In the end, we resorted to the sacrilegious device of Google to scrutinise his beliefs, and found this comment he made in an interview with the Catholic Herald “I don’t think this book could have been written by a complete atheist”. So…not an atheist……..or rather not a complete atheist……or…… good at political replies?
The Catholic Herald gives Harris a good review: “More than an intelligent thriller: it reveals the dilemmas we all face…. Its author clearly has engaged with the Church.” By contrast the Irish Times finds “only black smoke blowing through the literary chimney.”
The final “twist” of the book – a word usually used for detective stories – comes when the well-deserved winner of the contest is suggested to be genetically female, but inter-sexual. This was too much for us. This was not so much gentle satire as farce.
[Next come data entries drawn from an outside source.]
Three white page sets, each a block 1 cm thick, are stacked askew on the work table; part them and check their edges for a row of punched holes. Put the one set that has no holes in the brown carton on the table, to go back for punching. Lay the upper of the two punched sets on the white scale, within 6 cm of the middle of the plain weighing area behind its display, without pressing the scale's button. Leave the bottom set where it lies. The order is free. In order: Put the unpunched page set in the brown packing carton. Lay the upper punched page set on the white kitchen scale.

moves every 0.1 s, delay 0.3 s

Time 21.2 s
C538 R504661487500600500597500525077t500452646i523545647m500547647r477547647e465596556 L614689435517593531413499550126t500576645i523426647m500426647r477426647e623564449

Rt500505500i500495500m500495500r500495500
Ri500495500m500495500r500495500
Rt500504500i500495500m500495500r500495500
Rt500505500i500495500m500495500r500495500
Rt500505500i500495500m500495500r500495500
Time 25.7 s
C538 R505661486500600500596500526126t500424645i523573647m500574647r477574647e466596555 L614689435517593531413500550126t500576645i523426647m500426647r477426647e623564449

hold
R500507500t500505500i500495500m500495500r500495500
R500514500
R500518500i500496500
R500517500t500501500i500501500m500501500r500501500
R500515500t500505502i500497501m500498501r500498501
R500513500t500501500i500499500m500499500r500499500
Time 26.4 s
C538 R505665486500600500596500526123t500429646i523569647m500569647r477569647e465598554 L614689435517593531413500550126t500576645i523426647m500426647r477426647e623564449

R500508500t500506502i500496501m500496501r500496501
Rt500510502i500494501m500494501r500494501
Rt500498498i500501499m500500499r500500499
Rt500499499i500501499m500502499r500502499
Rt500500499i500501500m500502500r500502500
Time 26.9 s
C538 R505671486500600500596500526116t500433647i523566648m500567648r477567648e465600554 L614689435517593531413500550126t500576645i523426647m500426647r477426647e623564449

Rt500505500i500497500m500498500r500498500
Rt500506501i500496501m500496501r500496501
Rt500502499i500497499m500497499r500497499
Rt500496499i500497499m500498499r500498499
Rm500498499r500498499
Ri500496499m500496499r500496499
Harris had already gently chided the church for its sexism by his portrayal of the undervalued Nuns, but here was a crashing of the gears and a full frontal attack.
Our experts were soon on the case, however, with our medical adviser judging that it was indeed possible that the true gender of the new Pope had been missed in [her] upbringing in the Philippines.
And our historical adviser pointed out that this plot element was not as strange as it seemed, given that, at least according to protestant mythology, Pope Ioannes Anglicus (855-857) was a woman disguised as a man (“Pope Joan”). For many centuries thereafter a pierced chair (“sedia stercoraria”) was used to check that a newly elected Pope was indeed male prior to confirming his appointment.
Suitably aghast we wandered around some of the details of the book – such as being pleasantly surprised about the lack of smart phones being brought into the Conclave (although later research shows that the Pope does have a Facebook page!) - before returning to agree a conclusion.
The white smoke was made ready as we agreed that this was a great entertainment and page-turner, but not a great book. On closer examination not so much an inter-sexual Pope as an inter-genre novel emerged, with elements of political thriller, serious stream of consciousness character portrayal, caricature, detective story and high farce welded, somewhat uneasily, together.
It did not do to look too closely. As one member observed: “I thoroughly enjoyed it as a page-turner. But I was left with the feeling of having eaten a fast-food takeaway, not a substantial meal!”